Rhonda Walls’ tremors had gotten so bad she thought she might have to leave her job as Carmel’s University High School assistant athletic director.

The right-handed Walls has had essential tremor since her 20s, but it had gotten significantly worse the past two years.

“I was to the point I was writing with my left hand which wasn’t working out very well,” said the Zionsville resident, whose husband, John, is the University athletic director. “I shook too bad to even drink from a glass. I was at the point where I thought ‘Do I quit my job and go on disability?’ I didn’t want to do that. I’m 53 years old and hope I got a few years left.”

That all changed when Walls had a procedure by Medronic called Deep Brain Stimulation Therapy, which is used for patients with advanced Parkinson’s disease, essential tremor and cervical dystonia.

Dr. Albert Lee, a neurosurgeon with the Goodman Campbell Brain and Spine at St. Vincent Indianapolis, is one of a select group of physicians trained in the procedure. The procedure has been done for more than 25 years, but the patient had to be awake with a frame around their head.

“We didn’t have modern technology to keep the patient safe,” Lee said.
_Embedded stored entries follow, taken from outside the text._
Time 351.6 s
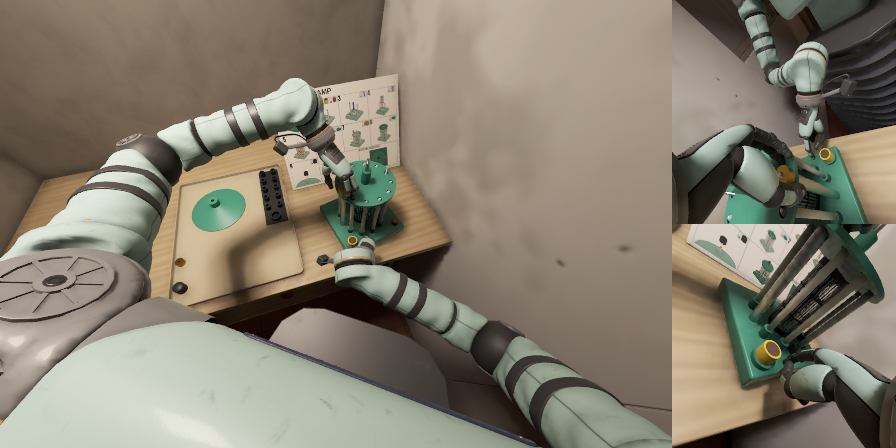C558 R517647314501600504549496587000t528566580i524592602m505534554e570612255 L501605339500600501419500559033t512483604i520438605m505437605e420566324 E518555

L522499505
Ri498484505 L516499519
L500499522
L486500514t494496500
Now they do. This two-stage procedure was developed five to seven years ago.

“It’s really picked up steam every year,” Lee said. “We believe it’s going to be the dominant way this procedure is done.”
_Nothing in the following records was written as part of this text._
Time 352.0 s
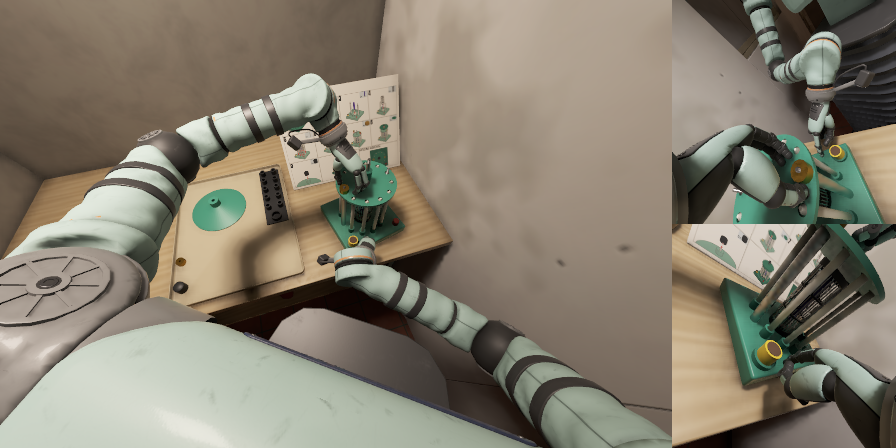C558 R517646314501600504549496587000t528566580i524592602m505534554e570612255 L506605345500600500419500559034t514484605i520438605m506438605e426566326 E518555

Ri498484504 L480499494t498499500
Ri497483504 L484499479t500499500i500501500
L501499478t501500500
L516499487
Dr. Lee became the first to perform the procedure in Indiana while the patient is asleep in 2014.

During the surgery, electrodes are implanted within the brain to deliver electrical impulses. The electrode implanted in the brain emits pulses of energy to block the abnormal activity in the brain which causes the symptoms of movement in neurological disorders.
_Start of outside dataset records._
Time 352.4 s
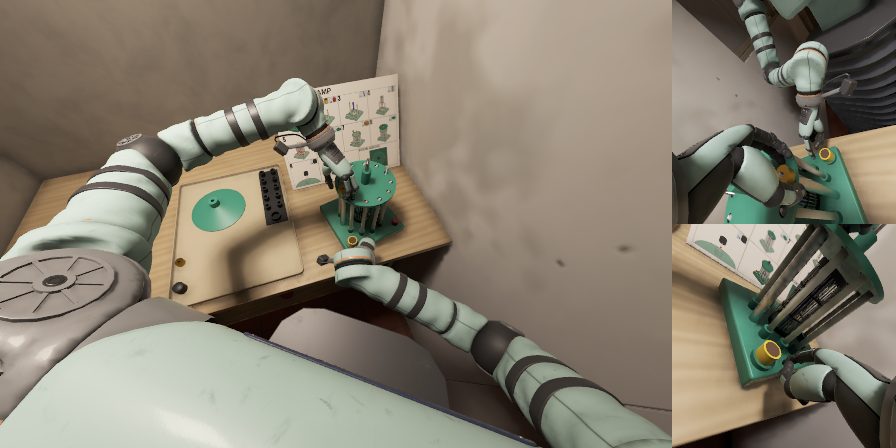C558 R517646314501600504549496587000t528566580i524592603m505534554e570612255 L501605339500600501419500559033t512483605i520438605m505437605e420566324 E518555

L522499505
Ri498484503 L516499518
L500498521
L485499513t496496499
Walls had her procedure done in March. Walls was referred by Dr. Michael Sermersheim, a neurologist with Josephson Wallack Munshower Neurology at St. Vincent.

“My quality of life has improved so much,” Walls said.

The medical device, similar to a pacemaker, is inserted to deliver electronic stimulation to precisely targeted areas of the brain to reduce some of the most disabling motor symptoms such as shaking, stiffness and movement difficulties. Lee said patients call it a GPS for their brain.

Walls gets a quick reminder of what her life was like before by turning off the device for a demonstration. When she does her hands immediately shake when she goes to lift a glass. She does turn the device off when sleeping at the suggestions of the doctors.

“It sort of resets your brain and it works better,” Walls said. “It helps the battery life.”

Lee said the battery life depends on how advanced the person’s disease is and how much power needs to be delivered to treat that disease. It typically last three to four years.

Sermersheim said the deep brain surgery is effective and beneficial to so many people.

“To see the impact it has on a patient’s life is so immediately rewarding,” Sermersheim said. “It’s not like anything I experienced in anything in medicine.”

Sermersheim said when patients are given the option they always choose to be asleep.

“The risks are real, this is brain surgery and you can’t sugarcoat that fact,” Sermersheim said. “But it’s not scary and not uncomfortable and we don’t want people’s fear to keep them from having a much more fulfilling life.”